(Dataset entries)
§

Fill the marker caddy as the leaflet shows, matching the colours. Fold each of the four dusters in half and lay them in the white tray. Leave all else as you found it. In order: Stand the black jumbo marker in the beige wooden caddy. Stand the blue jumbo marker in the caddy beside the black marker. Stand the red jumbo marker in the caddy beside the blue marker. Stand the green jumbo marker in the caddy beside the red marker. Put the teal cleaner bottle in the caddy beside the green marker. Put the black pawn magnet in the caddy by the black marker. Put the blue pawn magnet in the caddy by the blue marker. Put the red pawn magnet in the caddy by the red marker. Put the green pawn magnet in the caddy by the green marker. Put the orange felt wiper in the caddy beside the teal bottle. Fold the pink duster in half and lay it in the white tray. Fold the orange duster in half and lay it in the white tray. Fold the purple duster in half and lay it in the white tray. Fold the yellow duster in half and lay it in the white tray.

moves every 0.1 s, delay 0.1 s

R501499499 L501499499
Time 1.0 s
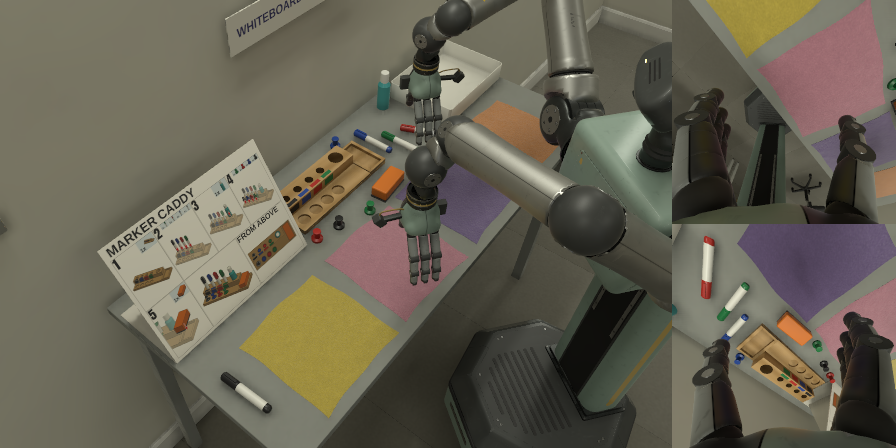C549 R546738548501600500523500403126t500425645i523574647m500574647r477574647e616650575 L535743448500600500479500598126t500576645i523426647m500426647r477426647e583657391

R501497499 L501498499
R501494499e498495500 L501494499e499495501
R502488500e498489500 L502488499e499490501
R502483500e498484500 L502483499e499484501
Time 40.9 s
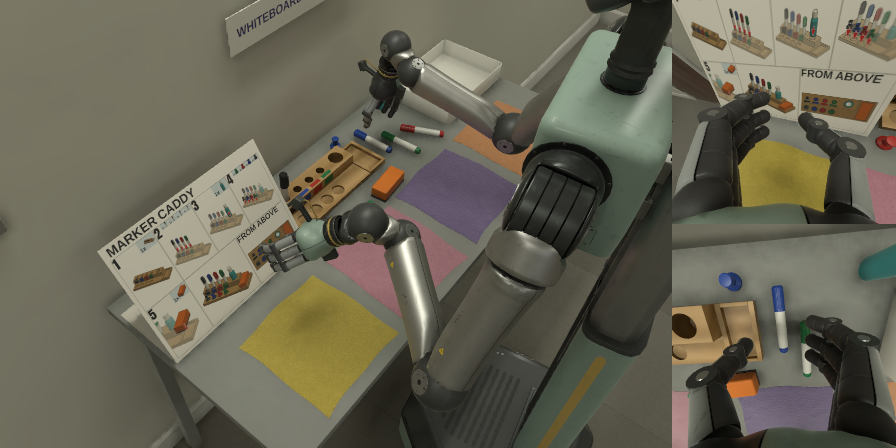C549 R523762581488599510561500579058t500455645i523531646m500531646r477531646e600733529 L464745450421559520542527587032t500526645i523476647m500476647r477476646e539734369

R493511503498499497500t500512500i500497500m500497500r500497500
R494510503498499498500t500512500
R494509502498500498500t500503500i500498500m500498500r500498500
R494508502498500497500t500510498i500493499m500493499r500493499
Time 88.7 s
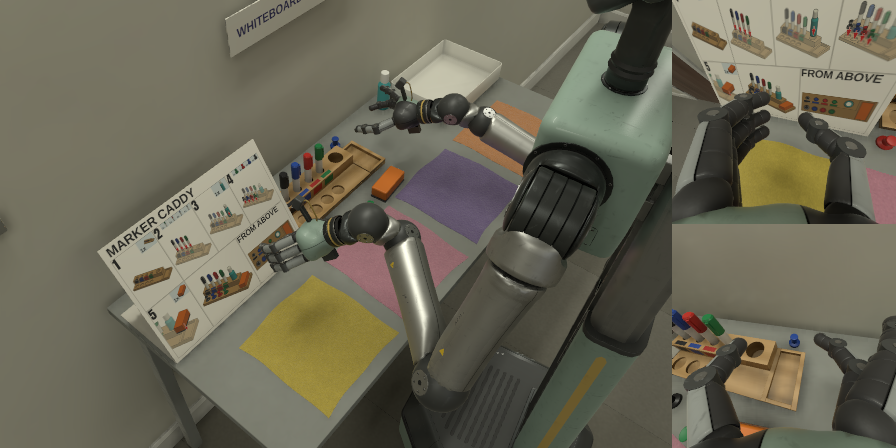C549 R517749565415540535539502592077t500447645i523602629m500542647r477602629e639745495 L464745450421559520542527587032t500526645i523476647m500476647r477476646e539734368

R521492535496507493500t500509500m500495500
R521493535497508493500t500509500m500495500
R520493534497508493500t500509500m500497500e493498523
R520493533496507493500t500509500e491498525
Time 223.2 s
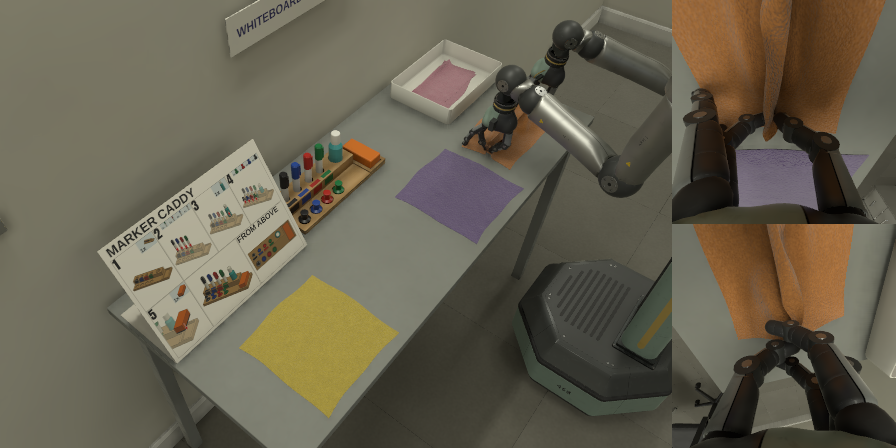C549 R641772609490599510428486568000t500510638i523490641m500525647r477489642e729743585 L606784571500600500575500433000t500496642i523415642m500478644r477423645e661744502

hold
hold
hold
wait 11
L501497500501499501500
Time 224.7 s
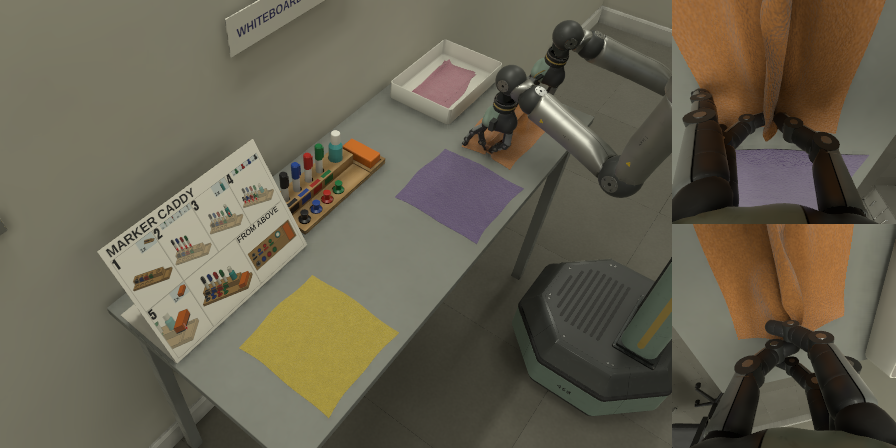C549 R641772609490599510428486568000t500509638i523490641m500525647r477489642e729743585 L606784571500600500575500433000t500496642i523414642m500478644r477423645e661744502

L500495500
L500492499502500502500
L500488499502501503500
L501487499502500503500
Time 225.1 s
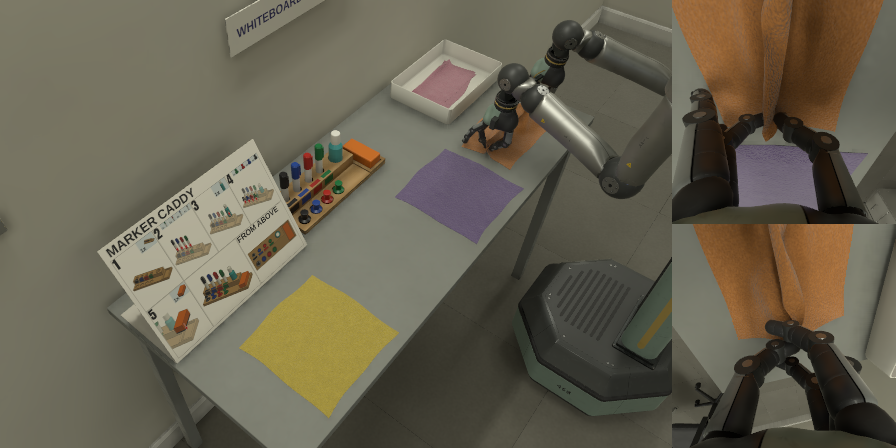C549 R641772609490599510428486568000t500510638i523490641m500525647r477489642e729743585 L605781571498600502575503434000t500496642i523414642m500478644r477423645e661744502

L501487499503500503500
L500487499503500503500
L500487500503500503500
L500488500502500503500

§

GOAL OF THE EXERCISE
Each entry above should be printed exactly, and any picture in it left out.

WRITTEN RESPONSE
Fill the marker caddy as the leaflet shows, matching the colours. Fold each of the four dusters in half and lay them in the white tray. Leave all else as you found it. In order: Stand the black jumbo marker in the beige wooden caddy. Stand the blue jumbo marker in the caddy beside the black marker. Stand the red jumbo marker in the caddy beside the blue marker. Stand the green jumbo marker in the caddy beside the red marker. Put the teal cleaner bottle in the caddy beside the green marker. Put the black pawn magnet in the caddy by the black marker. Put the blue pawn magnet in the caddy by the blue marker. Put the red pawn magnet in the caddy by the red marker. Put the green pawn magnet in the caddy by the green marker. Put the orange felt wiper in the caddy beside the teal bottle. Fold the pink duster in half and lay it in the white tray. Fold the orange duster in half and lay it in the white tray. Fold the purple duster in half and lay it in the white tray. Fold the yellow duster in half and lay it in the white tray.

moves every 0.1 s, delay 0.1 s

R501499499 L501499499
Time 1.0 s
C549 R546738548501600500523500403126t500425645i523574647m500574647r477574647e616650575 L535743448500600500479500598126t500576645i523426647m500426647r477426647e583657391

R501497499 L501498499
R501494499e498495500 L501494499e499495501
R502488500e498489500 L502488499e499490501
R502483500e498484500 L502483499e499484501
Time 40.9 s
C549 R523762581488599510561500579058t500455645i523531646m500531646r477531646e600733529 L464745450421559520542527587032t500526645i523476647m500476647r477476646e539734369

R493511503498499497500t500512500i500497500m500497500r500497500
R494510503498499498500t500512500
R494509502498500498500t500503500i500498500m500498500r500498500
R494508502498500497500t500510498i500493499m500493499r500493499
Time 88.7 s
C549 R517749565415540535539502592077t500447645i523602629m500542647r477602629e639745495 L464745450421559520542527587032t500526645i523476647m500476647r477476646e539734368

R521492535496507493500t500509500m500495500
R521493535497508493500t500509500m500495500
R520493534497508493500t500509500m500497500e493498523
R520493533496507493500t500509500e491498525
Time 223.2 s
C549 R641772609490599510428486568000t500510638i523490641m500525647r477489642e729743585 L606784571500600500575500433000t500496642i523415642m500478644r477423645e661744502

hold
hold
hold
wait 11
L501497500501499501500
Time 224.7 s
C549 R641772609490599510428486568000t500509638i523490641m500525647r477489642e729743585 L606784571500600500575500433000t500496642i523414642m500478644r477423645e661744502

L500495500
L500492499502500502500
L500488499502501503500
L501487499502500503500
Time 225.1 s
C549 R641772609490599510428486568000t500510638i523490641m500525647r477489642e729743585 L605781571498600502575503434000t500496642i523414642m500478644r477423645e661744502

L501487499503500503500
L500487499503500503500
L500487500503500503500
L500488500502500503500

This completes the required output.